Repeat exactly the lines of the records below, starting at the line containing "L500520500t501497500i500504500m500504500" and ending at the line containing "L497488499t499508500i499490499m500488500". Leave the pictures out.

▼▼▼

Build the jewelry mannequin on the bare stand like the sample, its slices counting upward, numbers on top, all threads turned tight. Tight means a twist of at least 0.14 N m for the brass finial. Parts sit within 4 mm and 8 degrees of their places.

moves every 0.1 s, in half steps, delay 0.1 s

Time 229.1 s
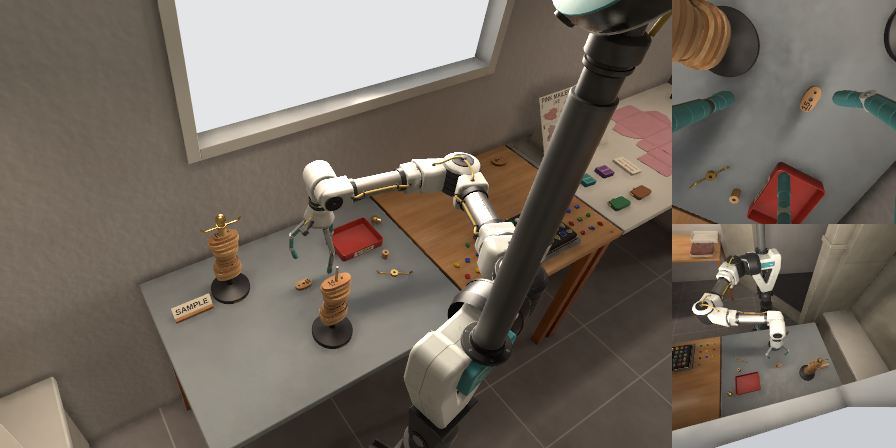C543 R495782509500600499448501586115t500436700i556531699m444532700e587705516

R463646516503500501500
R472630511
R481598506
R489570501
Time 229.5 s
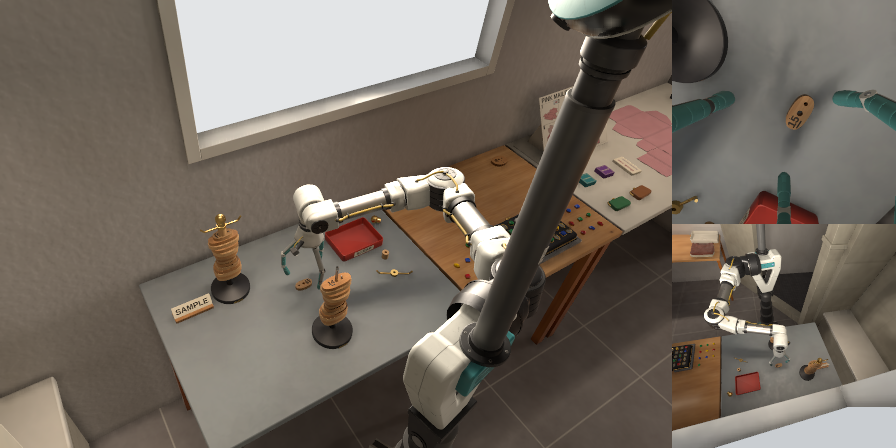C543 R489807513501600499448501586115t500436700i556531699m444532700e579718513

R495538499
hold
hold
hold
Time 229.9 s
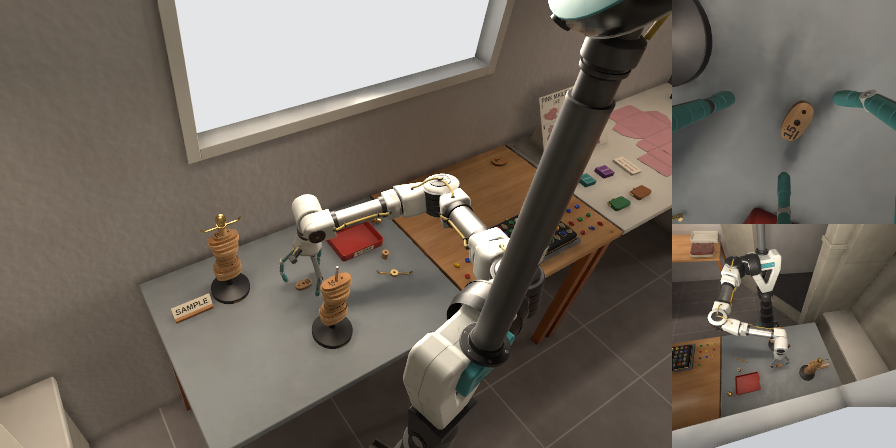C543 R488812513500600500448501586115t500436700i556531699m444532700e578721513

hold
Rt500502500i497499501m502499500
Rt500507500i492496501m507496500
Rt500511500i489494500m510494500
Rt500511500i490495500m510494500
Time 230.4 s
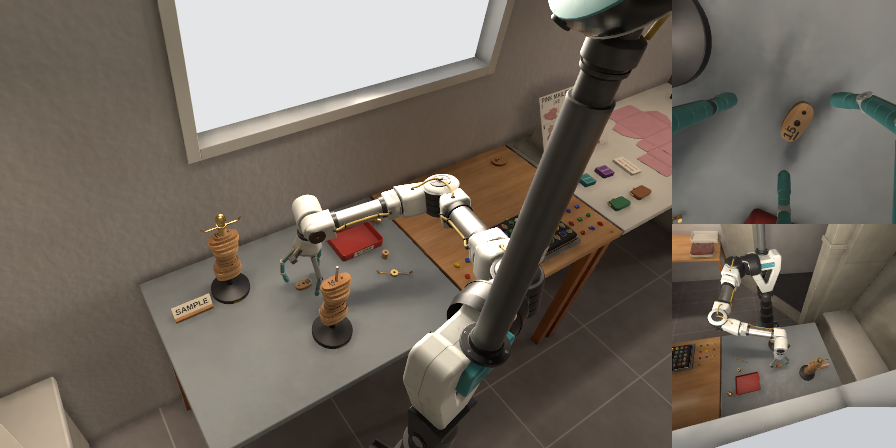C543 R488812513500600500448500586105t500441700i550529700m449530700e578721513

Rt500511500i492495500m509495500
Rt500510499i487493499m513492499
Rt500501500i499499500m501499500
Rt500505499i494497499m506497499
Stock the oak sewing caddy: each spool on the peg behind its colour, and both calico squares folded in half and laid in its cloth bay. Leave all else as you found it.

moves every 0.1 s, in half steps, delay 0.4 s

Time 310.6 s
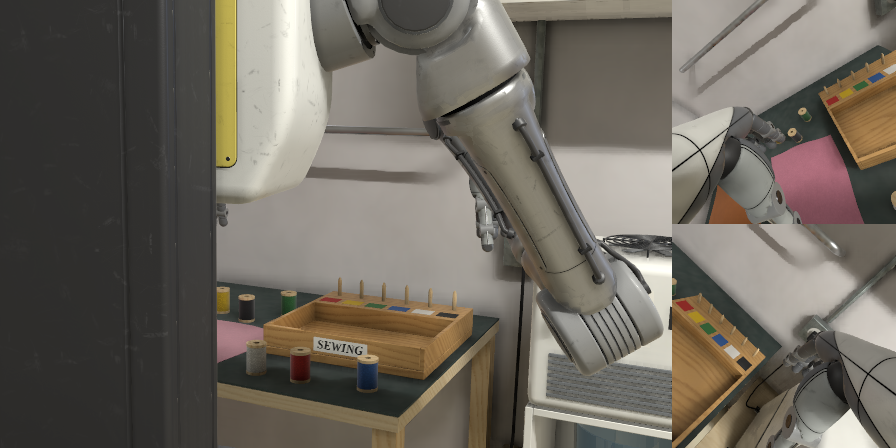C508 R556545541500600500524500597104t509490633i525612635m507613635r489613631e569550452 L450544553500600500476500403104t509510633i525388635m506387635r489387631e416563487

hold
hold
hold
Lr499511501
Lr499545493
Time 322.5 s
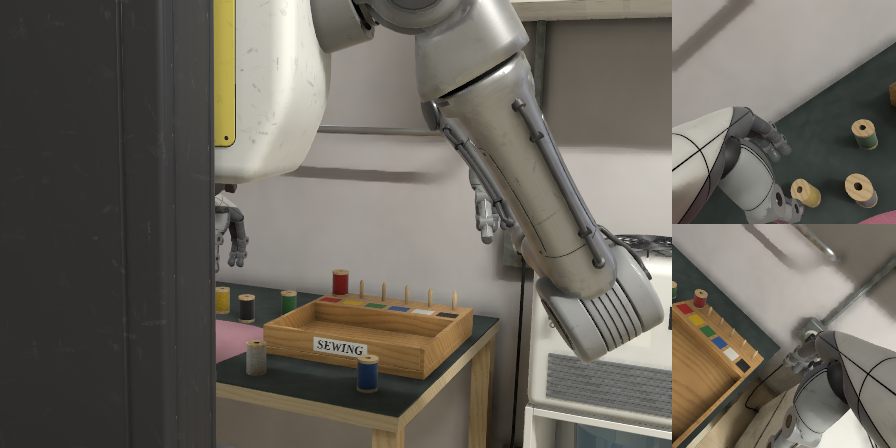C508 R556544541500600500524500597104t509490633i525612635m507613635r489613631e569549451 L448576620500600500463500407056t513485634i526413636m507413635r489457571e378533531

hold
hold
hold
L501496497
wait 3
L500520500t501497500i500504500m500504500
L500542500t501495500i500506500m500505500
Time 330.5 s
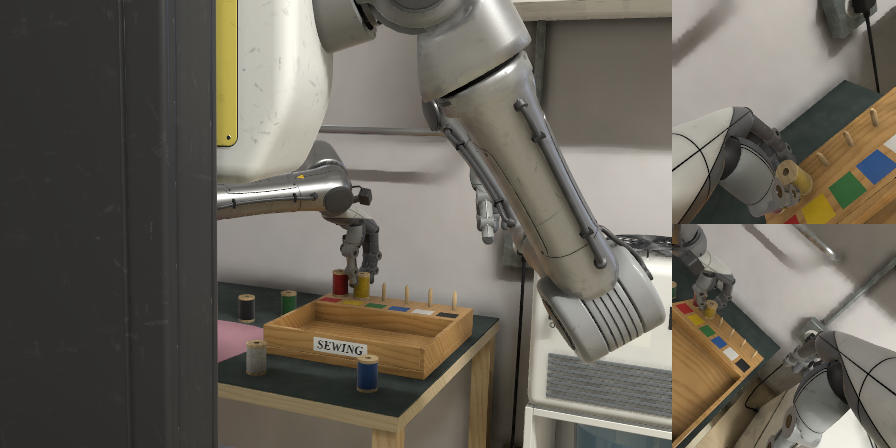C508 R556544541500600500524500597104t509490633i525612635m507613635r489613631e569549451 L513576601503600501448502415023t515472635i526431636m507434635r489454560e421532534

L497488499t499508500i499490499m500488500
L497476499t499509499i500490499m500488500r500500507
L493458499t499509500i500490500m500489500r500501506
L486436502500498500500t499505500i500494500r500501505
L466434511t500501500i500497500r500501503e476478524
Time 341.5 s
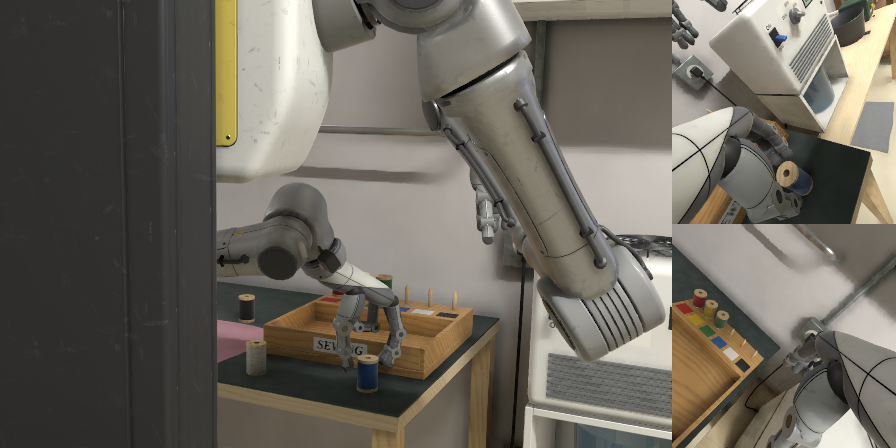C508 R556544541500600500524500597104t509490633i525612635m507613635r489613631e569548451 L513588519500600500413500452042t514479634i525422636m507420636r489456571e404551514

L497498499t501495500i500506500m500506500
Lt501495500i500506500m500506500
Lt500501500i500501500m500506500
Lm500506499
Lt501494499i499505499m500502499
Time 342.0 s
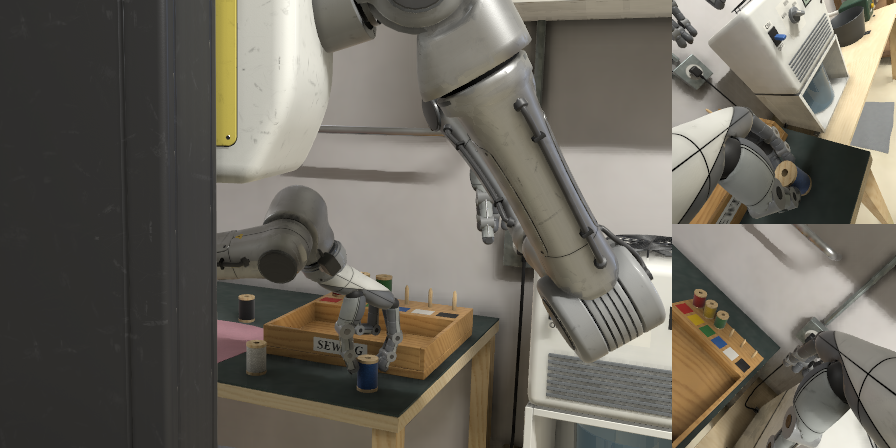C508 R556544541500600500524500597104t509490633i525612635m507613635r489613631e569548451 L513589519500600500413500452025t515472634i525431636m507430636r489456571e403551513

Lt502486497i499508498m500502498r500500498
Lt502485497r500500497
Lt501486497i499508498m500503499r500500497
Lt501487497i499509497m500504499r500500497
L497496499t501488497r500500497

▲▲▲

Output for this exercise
L500520500t501497500i500504500m500504500
L500542500t501495500i500506500m500505500
Time 330.5 s
C508 R556544541500600500524500597104t509490633i525612635m507613635r489613631e569549451 L513576601503600501448502415023t515472635i526431636m507434635r489454560e421532534

L497488499t499508500i499490499m500488500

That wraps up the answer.